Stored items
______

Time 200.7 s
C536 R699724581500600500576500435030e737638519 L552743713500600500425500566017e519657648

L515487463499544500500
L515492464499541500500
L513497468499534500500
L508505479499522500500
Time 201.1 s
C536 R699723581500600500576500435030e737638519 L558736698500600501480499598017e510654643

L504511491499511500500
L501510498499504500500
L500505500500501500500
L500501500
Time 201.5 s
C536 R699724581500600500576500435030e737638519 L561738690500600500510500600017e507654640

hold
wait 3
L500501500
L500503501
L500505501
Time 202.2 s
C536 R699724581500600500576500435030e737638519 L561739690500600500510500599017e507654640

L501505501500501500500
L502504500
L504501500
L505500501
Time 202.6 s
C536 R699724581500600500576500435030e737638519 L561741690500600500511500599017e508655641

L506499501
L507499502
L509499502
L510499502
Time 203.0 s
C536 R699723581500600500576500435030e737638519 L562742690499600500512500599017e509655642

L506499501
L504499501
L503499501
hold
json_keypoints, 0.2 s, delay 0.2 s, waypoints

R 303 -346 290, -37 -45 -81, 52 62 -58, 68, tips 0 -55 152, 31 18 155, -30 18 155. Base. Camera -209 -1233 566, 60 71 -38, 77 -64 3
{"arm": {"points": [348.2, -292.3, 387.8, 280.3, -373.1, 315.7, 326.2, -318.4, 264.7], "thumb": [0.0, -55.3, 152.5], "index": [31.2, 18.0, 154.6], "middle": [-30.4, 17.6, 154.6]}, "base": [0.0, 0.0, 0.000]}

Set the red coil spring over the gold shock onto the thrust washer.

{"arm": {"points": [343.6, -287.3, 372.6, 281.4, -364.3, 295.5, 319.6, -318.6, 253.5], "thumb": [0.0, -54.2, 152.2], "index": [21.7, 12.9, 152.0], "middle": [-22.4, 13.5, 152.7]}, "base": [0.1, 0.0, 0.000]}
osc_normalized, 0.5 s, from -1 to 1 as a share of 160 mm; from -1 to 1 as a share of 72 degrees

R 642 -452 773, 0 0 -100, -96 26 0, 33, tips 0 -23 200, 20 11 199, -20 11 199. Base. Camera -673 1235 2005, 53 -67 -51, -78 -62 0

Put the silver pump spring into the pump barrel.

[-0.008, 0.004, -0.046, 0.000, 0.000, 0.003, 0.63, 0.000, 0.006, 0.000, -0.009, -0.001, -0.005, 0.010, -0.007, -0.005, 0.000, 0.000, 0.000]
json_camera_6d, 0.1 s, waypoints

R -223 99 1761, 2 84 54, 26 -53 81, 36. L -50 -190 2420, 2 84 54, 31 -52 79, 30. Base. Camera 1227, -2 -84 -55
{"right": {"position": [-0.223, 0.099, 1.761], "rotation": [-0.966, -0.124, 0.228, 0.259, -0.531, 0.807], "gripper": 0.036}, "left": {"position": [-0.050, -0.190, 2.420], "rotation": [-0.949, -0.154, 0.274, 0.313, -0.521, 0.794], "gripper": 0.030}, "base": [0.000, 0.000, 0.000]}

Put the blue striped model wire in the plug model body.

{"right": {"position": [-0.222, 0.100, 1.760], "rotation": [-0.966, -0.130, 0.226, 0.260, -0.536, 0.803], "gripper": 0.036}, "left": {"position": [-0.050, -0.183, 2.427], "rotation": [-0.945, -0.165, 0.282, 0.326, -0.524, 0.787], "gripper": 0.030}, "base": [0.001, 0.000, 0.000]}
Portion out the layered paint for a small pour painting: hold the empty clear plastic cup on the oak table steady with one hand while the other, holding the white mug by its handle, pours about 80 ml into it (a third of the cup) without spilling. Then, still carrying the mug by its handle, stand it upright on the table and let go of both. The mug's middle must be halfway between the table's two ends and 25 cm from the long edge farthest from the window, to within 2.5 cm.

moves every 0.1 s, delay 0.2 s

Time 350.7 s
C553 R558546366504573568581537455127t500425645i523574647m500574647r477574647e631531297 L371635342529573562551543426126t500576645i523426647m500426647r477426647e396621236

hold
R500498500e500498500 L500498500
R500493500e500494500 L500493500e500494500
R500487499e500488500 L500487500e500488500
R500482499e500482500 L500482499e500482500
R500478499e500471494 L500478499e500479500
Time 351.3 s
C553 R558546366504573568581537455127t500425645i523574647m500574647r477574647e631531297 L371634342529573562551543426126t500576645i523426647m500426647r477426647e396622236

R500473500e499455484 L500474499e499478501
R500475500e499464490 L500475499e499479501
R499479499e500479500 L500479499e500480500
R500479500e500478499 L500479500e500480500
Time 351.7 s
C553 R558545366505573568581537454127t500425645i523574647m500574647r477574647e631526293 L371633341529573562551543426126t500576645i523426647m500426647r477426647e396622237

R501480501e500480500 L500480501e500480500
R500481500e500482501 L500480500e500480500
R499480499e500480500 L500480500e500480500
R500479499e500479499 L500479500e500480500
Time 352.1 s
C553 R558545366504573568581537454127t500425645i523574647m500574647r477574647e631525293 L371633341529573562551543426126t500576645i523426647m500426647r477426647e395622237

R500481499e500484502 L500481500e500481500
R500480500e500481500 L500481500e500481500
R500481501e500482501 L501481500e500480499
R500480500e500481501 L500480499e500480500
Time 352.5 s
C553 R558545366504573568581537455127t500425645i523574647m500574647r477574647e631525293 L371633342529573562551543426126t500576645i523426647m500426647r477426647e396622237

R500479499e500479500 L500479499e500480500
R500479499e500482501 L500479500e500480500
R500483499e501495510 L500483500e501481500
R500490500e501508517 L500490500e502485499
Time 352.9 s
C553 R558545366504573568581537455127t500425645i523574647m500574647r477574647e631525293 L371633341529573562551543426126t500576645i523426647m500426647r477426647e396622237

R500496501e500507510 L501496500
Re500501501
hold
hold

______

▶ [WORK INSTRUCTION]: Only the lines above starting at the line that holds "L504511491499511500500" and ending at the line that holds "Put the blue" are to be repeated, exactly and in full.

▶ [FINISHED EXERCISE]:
L504511491499511500500
L501510498499504500500
L500505500500501500500
L500501500
Time 201.5 s
C536 R699724581500600500576500435030e737638519 L561738690500600500510500600017e507654640

hold
wait 3
L500501500
L500503501
L500505501
Time 202.2 s
C536 R699724581500600500576500435030e737638519 L561739690500600500510500599017e507654640

L501505501500501500500
L502504500
L504501500
L505500501
Time 202.6 s
C536 R699724581500600500576500435030e737638519 L561741690500600500511500599017e508655641

L506499501
L507499502
L509499502
L510499502
Time 203.0 s
C536 R699723581500600500576500435030e737638519 L562742690499600500512500599017e509655642

L506499501
L504499501
L503499501
hold
json_keypoints, 0.2 s, delay 0.2 s, waypoints

R 303 -346 290, -37 -45 -81, 52 62 -58, 68, tips 0 -55 152, 31 18 155, -30 18 155. Base. Camera -209 -1233 566, 60 71 -38, 77 -64 3
{"arm": {"points": [348.2, -292.3, 387.8, 280.3, -373.1, 315.7, 326.2, -318.4, 264.7], "thumb": [0.0, -55.3, 152.5], "index": [31.2, 18.0, 154.6], "middle": [-30.4, 17.6, 154.6]}, "base": [0.0, 0.0, 0.000]}

Set the red coil spring over the gold shock onto the thrust washer.

{"arm": {"points": [343.6, -287.3, 372.6, 281.4, -364.3, 295.5, 319.6, -318.6, 253.5], "thumb": [0.0, -54.2, 152.2], "index": [21.7, 12.9, 152.0], "middle": [-22.4, 13.5, 152.7]}, "base": [0.1, 0.0, 0.000]}
osc_normalized, 0.5 s, from -1 to 1 as a share of 160 mm; from -1 to 1 as a share of 72 degrees

R 642 -452 773, 0 0 -100, -96 26 0, 33, tips 0 -23 200, 20 11 199, -20 11 199. Base. Camera -673 1235 2005, 53 -67 -51, -78 -62 0

Put the silver pump spring into the pump barrel.

[-0.008, 0.004, -0.046, 0.000, 0.000, 0.003, 0.63, 0.000, 0.006, 0.000, -0.009, -0.001, -0.005, 0.010, -0.007, -0.005, 0.000, 0.000, 0.000]
json_camera_6d, 0.1 s, waypoints

R -223 99 1761, 2 84 54, 26 -53 81, 36. L -50 -190 2420, 2 84 54, 31 -52 79, 30. Base. Camera 1227, -2 -84 -55
{"right": {"position": [-0.223, 0.099, 1.761], "rotation": [-0.966, -0.124, 0.228, 0.259, -0.531, 0.807], "gripper": 0.036}, "left": {"position": [-0.050, -0.190, 2.420], "rotation": [-0.949, -0.154, 0.274, 0.313, -0.521, 0.794], "gripper": 0.030}, "base": [0.000, 0.000, 0.000]}

Put the blue striped model wire in the plug model body.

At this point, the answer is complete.